After dsRNA treatment, the larvae were treated with M. anisopliae spores (1×10⁹ conidia/ml). Mortality was recorded every 6h. Each treatment was replicated three times and each treatment consisted of 30 larvae.

Fig 5. SDS-PAGE analysis of recombinant protein from Drosophila S2 cells.

M: Kaleidoscope polypeptide weight protein marker; 1: recombinant protein of Px-cec1; 2: recombinant protein of Px-cec2; 3: recombinant protein of Px-cec3.The result showed that there was a single band corresponding to the expected size of 3.8 kDa.

Fig 6. Analysis of Pxcec2 and Pxcec3 using far-UV CD spectra under 10 mM phosphate buffer (pH 7.2) at room temperature.

Fig 7. SEM analysis of the spore of M. anisopliae interacted with cecropins.

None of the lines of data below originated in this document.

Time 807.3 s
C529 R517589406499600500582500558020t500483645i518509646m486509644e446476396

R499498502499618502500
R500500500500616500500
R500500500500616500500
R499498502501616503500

A, C and E: CK (naive M. anisopliae spore); B, D and F: the spore of M. anisopliae interacted with Px-cec1, Px-cec2 and Px-cec3, respectively. The SEM analysis showed that M.anisopliae spore became short and wrinkled (B, D and F) after interacted with cecropins from P. xylostella as compared to the untreated spore (A, C and E), which had a bright and normal smooth surface.

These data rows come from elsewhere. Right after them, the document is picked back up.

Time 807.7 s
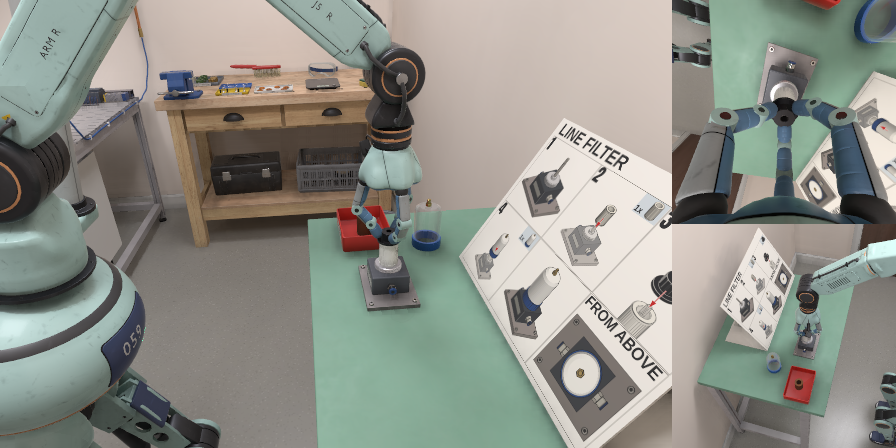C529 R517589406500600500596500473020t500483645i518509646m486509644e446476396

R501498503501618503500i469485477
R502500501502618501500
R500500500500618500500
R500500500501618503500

Fig 8. TEM showing the effect of cecropins from P. xylostella on the spores of M. anisopliae.

A, C and E: CK (naive M. anisopliae spore); B, D and F: the spore of M. anisopliae interacted with Px-cec1, Px-cec2 and Px-cec3, respectively. The TEM images revealed that the cell membrane of the spore became wafery and the cellular cytoplasmic contents were dissolved and became vague (B, D and F). The entire cell membrane was disrupted, causing the cellular cytoplasmic contents to leak out after interaction with Px-cec1 and Px-cec2 (B and D), the untreated spore (A, C and E) had a bright and normal smooth surface and the cellular cytoplasmic content was clear.